Price says, and she holds the red sweater up in the air for all the class to see.

#How old is rachel on the price is right how to
I would’ve known how to tell her it wasn’t mine instead of just sitting there with that look on my face and nothing coming out of my mouth. Today I wish I was one hundred and two instead of eleven because if I was one hundred and two I’d have known what to say when Mrs. Only today I wish I didn’t have only eleven years rattling inside me like pennies in a tin Band-Aid box. And you don’t feel smart eleven, not until you’re almost twelve.
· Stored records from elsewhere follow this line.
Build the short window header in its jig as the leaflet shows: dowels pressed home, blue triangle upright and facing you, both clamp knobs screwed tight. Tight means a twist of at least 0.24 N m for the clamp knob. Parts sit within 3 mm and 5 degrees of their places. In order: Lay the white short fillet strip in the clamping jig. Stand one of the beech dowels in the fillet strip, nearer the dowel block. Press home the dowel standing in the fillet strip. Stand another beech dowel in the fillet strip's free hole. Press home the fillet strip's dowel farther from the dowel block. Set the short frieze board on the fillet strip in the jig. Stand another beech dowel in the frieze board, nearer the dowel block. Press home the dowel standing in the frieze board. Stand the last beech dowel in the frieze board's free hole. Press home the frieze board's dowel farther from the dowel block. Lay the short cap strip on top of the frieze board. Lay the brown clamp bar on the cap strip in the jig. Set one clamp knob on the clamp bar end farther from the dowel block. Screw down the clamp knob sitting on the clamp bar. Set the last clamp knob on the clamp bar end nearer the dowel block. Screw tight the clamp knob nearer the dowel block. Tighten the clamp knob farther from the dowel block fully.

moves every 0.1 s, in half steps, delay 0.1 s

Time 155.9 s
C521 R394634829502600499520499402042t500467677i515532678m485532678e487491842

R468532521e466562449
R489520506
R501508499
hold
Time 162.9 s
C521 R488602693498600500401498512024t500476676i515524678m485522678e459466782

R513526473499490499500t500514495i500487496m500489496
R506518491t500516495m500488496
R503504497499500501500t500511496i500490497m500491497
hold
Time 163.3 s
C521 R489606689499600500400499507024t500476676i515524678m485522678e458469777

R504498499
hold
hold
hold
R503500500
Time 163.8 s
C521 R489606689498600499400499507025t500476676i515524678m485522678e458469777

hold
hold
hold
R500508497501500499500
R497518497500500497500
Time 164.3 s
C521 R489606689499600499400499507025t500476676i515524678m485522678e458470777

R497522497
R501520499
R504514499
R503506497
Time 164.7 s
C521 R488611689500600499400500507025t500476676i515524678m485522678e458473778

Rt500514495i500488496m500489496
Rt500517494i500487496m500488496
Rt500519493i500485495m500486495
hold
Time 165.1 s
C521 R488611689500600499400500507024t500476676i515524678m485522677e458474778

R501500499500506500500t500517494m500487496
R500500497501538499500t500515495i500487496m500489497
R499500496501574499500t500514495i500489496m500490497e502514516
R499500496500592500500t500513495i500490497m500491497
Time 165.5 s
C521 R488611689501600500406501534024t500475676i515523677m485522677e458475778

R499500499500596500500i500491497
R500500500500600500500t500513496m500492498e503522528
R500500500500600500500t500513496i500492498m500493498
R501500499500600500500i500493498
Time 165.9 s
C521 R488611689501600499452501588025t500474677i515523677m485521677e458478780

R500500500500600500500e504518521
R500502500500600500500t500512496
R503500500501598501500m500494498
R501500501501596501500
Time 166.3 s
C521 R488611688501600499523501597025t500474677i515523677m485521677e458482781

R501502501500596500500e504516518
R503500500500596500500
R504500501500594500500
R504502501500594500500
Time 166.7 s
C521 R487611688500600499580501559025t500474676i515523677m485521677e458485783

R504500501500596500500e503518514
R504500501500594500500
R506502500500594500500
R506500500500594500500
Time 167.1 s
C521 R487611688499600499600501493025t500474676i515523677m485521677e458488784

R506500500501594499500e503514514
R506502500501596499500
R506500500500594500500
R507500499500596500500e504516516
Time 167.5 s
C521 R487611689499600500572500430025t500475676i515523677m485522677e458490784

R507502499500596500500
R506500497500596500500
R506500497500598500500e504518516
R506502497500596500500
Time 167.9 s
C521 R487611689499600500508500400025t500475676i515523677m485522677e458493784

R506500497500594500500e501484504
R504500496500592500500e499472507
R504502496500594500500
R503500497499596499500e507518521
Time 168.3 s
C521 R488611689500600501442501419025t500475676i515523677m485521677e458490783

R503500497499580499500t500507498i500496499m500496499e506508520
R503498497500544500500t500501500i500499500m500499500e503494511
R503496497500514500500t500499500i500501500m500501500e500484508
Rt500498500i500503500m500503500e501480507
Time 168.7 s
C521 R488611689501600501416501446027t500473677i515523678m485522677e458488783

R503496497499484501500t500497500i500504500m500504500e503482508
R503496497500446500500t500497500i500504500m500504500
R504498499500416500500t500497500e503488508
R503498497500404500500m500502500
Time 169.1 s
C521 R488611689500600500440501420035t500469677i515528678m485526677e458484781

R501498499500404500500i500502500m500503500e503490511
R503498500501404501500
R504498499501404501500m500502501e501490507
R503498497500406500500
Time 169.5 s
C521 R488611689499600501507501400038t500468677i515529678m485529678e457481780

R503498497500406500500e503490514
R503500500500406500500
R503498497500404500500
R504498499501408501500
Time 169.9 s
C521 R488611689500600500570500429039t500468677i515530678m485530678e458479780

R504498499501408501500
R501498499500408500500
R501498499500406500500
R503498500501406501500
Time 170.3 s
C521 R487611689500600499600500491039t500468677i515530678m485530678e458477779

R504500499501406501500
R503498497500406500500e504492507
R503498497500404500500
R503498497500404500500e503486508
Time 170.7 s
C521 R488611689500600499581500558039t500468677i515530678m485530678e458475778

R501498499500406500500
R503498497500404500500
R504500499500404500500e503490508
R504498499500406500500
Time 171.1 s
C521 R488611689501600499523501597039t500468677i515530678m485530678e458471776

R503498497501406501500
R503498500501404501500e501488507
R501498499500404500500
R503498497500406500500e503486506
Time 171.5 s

It takes a few days, weeks even, sometimes even months before you say Eleven when they ask you. Because the way you grow old is kind of like an onion or like the rings inside a tree trunk or like my little wooden dolls that fit one inside the other, each year inside the next one. That’s what I tell Mama when she’s sad and needs to cry. And maybe one day when you’re all grown up maybe you will need to cry like if you’re three, and that’s okay. Or maybe some days you might need to sit on your mama’s lap because you’re scared, and that’s the part of you that’s five. Like some days you might say something stupid, and that’s the part of you that’s still ten. And you are-underneath the year that makes you eleven. You open your eyes and everything’s just like yesterday, only it’s today.

And when you wake up on your eleventh birthday you expect to feel eleven, but you don’t. What they don’t understand about birthdays and what they never tell you is that when you’re eleven, you’re also ten, and nine, and eight, and seven, and six, and five, and four, and three, and two, and one.